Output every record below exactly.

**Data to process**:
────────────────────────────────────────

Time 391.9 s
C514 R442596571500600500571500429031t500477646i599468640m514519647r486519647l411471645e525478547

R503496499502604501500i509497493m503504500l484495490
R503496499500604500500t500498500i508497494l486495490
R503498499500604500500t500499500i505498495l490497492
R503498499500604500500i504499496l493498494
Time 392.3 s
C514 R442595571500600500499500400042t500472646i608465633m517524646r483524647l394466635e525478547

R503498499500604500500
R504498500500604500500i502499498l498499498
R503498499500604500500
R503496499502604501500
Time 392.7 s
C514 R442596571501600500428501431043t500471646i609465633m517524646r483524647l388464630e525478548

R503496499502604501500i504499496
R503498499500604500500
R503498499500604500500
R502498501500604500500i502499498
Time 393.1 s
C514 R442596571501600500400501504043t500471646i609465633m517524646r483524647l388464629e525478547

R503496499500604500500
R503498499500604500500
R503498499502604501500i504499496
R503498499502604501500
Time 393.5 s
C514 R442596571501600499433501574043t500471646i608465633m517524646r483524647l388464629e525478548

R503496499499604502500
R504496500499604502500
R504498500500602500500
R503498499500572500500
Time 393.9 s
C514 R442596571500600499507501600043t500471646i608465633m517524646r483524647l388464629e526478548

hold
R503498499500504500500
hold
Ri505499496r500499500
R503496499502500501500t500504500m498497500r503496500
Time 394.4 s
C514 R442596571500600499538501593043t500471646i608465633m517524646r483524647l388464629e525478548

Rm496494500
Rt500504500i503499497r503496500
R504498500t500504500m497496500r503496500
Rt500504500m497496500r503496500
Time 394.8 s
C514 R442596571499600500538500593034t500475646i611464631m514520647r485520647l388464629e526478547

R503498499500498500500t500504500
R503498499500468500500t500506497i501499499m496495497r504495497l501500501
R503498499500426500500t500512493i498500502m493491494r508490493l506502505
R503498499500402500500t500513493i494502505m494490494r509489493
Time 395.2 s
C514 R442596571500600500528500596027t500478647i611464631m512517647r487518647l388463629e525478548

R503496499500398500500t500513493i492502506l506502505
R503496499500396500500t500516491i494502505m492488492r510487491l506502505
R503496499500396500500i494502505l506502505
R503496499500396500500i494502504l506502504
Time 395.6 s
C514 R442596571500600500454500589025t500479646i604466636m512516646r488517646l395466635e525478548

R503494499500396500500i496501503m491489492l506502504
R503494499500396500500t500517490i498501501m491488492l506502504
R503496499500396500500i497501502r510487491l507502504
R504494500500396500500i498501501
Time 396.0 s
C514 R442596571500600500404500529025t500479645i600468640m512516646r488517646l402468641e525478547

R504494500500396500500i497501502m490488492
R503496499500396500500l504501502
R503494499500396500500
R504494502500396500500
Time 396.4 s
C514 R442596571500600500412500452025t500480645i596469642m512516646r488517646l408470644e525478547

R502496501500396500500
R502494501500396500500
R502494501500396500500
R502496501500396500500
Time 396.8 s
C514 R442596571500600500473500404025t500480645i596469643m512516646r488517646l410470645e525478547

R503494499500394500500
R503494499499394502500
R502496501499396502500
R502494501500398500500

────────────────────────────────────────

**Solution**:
Time 391.9 s
C514 R442596571500600500571500429031t500477646i599468640m514519647r486519647l411471645e525478547

R503496499502604501500i509497493m503504500l484495490
R503496499500604500500t500498500i508497494l486495490
R503498499500604500500t500499500i505498495l490497492
R503498499500604500500i504499496l493498494
Time 392.3 s
C514 R442595571500600500499500400042t500472646i608465633m517524646r483524647l394466635e525478547

R503498499500604500500
R504498500500604500500i502499498l498499498
R503498499500604500500
R503496499502604501500
Time 392.7 s
C514 R442596571501600500428501431043t500471646i609465633m517524646r483524647l388464630e525478548

R503496499502604501500i504499496
R503498499500604500500
R503498499500604500500
R502498501500604500500i502499498
Time 393.1 s
C514 R442596571501600500400501504043t500471646i609465633m517524646r483524647l388464629e525478547

R503496499500604500500
R503498499500604500500
R503498499502604501500i504499496
R503498499502604501500
Time 393.5 s
C514 R442596571501600499433501574043t500471646i608465633m517524646r483524647l388464629e525478548

R503496499499604502500
R504496500499604502500
R504498500500602500500
R503498499500572500500
Time 393.9 s
C514 R442596571500600499507501600043t500471646i608465633m517524646r483524647l388464629e526478548

hold
R503498499500504500500
hold
Ri505499496r500499500
R503496499502500501500t500504500m498497500r503496500
Time 394.4 s
C514 R442596571500600499538501593043t500471646i608465633m517524646r483524647l388464629e525478548

Rm496494500
Rt500504500i503499497r503496500
R504498500t500504500m497496500r503496500
Rt500504500m497496500r503496500
Time 394.8 s
C514 R442596571499600500538500593034t500475646i611464631m514520647r485520647l388464629e526478547

R503498499500498500500t500504500
R503498499500468500500t500506497i501499499m496495497r504495497l501500501
R503498499500426500500t500512493i498500502m493491494r508490493l506502505
R503498499500402500500t500513493i494502505m494490494r509489493
Time 395.2 s
C514 R442596571500600500528500596027t500478647i611464631m512517647r487518647l388463629e525478548

R503496499500398500500t500513493i492502506l506502505
R503496499500396500500t500516491i494502505m492488492r510487491l506502505
R503496499500396500500i494502505l506502505
R503496499500396500500i494502504l506502504
Time 395.6 s
C514 R442596571500600500454500589025t500479646i604466636m512516646r488517646l395466635e525478548

R503494499500396500500i496501503m491489492l506502504
R503494499500396500500t500517490i498501501m491488492l506502504
R503496499500396500500i497501502r510487491l507502504
R504494500500396500500i498501501
Time 396.0 s
C514 R442596571500600500404500529025t500479645i600468640m512516646r488517646l402468641e525478547

R504494500500396500500i497501502m490488492
R503496499500396500500l504501502
R503494499500396500500
R504494502500396500500
Time 396.4 s
C514 R442596571500600500412500452025t500480645i596469642m512516646r488517646l408470644e525478547

R502496501500396500500
R502494501500396500500
R502494501500396500500
R502496501500396500500
Time 396.8 s
C514 R442596571500600500473500404025t500480645i596469643m512516646r488517646l410470645e525478547

R503494499500394500500
R503494499499394502500
R502496501499396502500
R502494501500398500500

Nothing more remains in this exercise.